O Tribunal de Contas dos Municípios, nesta terça-feira
(16/12), rejeitou as contas da Prefeitura de Muquém do São Francisco, da
responsabilidade de Osmar Gaspar de Sena (período de 01/01 a 18/09), e aprovou
com ressalvas às da gestão de Márcio Césare Rodrigues Mariano (período de 19/09
a 31/12), ambas relativas ao exercício de 2013.
O relator, conselheiro Mário Negromonte, solicitou a
promoção de denúncia ao Ministério Público Estadual contra o primeiro gestor,
imputou multa no valor de R$ 40 mil e determinou o ressarcimento, com recursos
pessoais, de R$ 678.270,78 aos cofres municipais, R$ 242.789,00 à conta
específica do FUNDEB e R$ 52.738,13 à conta específica do Fundo Municipal de
Saúde.
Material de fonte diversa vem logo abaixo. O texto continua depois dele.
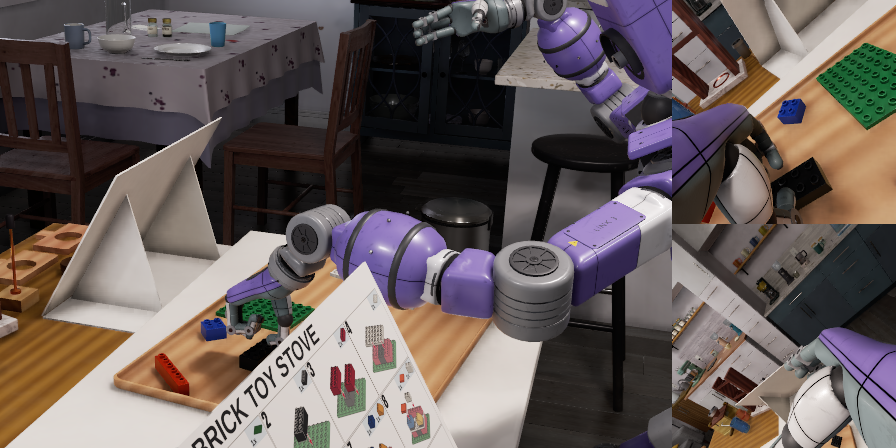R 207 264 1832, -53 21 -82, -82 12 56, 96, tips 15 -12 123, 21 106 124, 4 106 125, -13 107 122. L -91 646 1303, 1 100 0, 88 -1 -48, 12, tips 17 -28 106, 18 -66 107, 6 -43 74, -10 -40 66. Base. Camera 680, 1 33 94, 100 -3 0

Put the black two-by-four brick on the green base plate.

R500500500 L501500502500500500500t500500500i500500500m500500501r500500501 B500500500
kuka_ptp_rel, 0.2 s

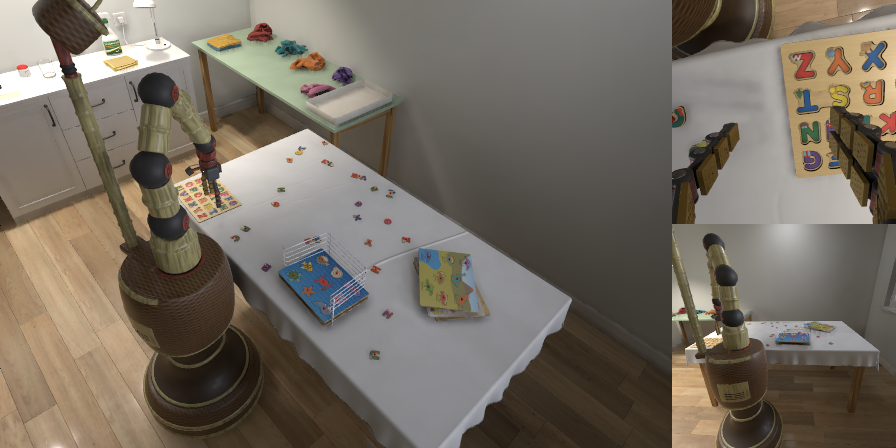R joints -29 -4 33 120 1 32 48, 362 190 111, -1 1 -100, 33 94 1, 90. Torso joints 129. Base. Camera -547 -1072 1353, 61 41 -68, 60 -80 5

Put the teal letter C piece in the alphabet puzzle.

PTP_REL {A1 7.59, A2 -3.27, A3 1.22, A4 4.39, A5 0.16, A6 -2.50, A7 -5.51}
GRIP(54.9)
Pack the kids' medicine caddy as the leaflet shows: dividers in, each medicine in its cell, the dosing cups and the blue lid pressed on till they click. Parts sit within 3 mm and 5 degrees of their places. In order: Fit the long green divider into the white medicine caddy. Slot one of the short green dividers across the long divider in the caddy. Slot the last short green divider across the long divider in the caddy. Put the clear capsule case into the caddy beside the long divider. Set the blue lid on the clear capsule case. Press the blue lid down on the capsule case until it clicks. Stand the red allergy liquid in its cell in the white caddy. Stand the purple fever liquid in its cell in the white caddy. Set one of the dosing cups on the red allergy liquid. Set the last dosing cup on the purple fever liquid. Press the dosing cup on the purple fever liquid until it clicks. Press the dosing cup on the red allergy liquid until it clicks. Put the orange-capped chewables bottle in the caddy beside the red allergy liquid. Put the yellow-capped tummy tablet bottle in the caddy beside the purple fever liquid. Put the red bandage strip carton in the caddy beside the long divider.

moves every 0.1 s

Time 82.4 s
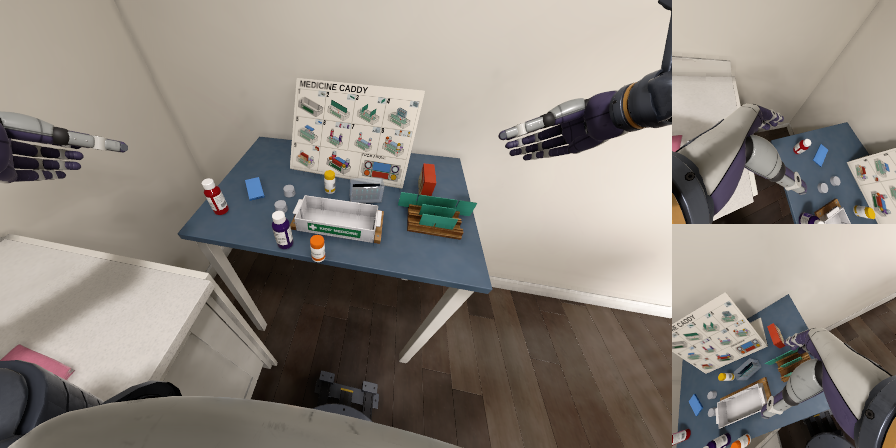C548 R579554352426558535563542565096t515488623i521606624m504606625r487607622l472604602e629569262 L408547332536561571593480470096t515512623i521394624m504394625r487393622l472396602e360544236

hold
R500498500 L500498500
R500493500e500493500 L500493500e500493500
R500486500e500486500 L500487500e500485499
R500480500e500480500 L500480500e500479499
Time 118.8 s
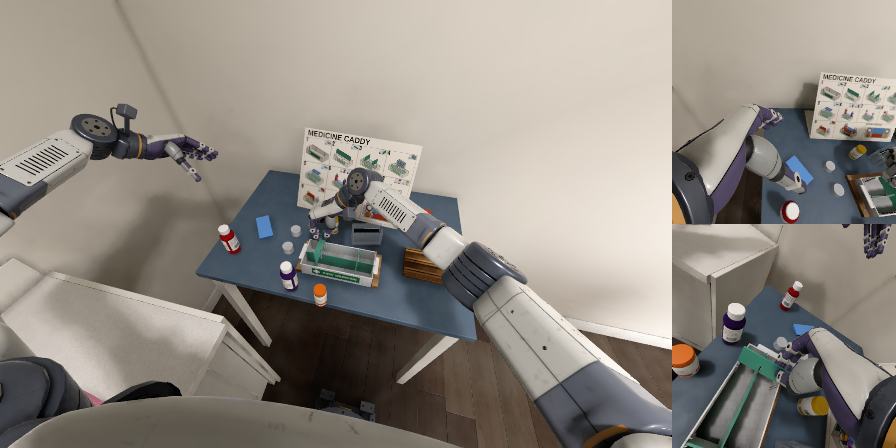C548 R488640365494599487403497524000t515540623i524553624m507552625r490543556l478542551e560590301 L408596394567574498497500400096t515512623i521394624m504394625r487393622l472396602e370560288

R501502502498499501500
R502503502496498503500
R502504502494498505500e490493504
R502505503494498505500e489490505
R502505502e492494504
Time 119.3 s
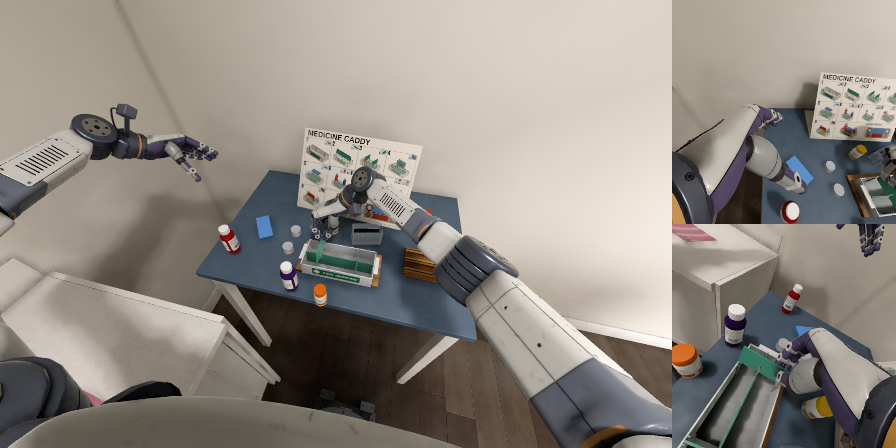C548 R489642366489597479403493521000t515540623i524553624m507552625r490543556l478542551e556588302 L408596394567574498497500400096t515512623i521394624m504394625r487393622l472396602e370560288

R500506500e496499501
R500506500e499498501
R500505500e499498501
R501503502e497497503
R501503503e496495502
Ao segundo gestor foi aplicada apenas multa de R$ 1 mil.
A
restituição aos cofres municipais refere-se à saída de numerários de contas
correntes da prefeitura sem os documentos de despesa correspondentes (R$
483.004,97); realização de gastos excessivos e ilegítimos com serviços gráficos
(R$ 80.847,00); emissão de cheques sem a comprovação das despesas (R$
75.488,00); despesas ilegítimas com a intermediação de passagens aéreas;
aquisição de refeições para servidores públicos municipais e o pagamento de
hospedagens para prestadores de serviços (R$ 18.467,81). E ainda a ausência de
comprovação de despesas realizadas com publicidade (R$ 16.263,00) e não comprovação
de diárias pagas (R$ 4.200,00).
Em relação ao primeiro período, o relatório técnico
registrou o não encaminhamento ao TCM de processos de licitação no montante de
R$ 5.639.201,25 e de dispensa e/ou inexigibilidade de licitação de R$
869.931,54 , prejudicando a fiscalização dos recursos gastos. Também foram
constatados gastos excessivos com a locação de veículos, despesas imoderadas
com a concessão de diárias ao próprio gestor Osmar de Sena e a fragmentação de
despesas visando burlar a obrigatoriedade da realização de licitação.
Na
gestão de Márcio Mariano foram ressalvados a contratação de servidores sem
concurso público e a ausência de remessa, pelo sistema SIGA, de dados e
informações da gestão pública municipal.
Cabe
recurso da decisão. (tcm.ba.gov.br).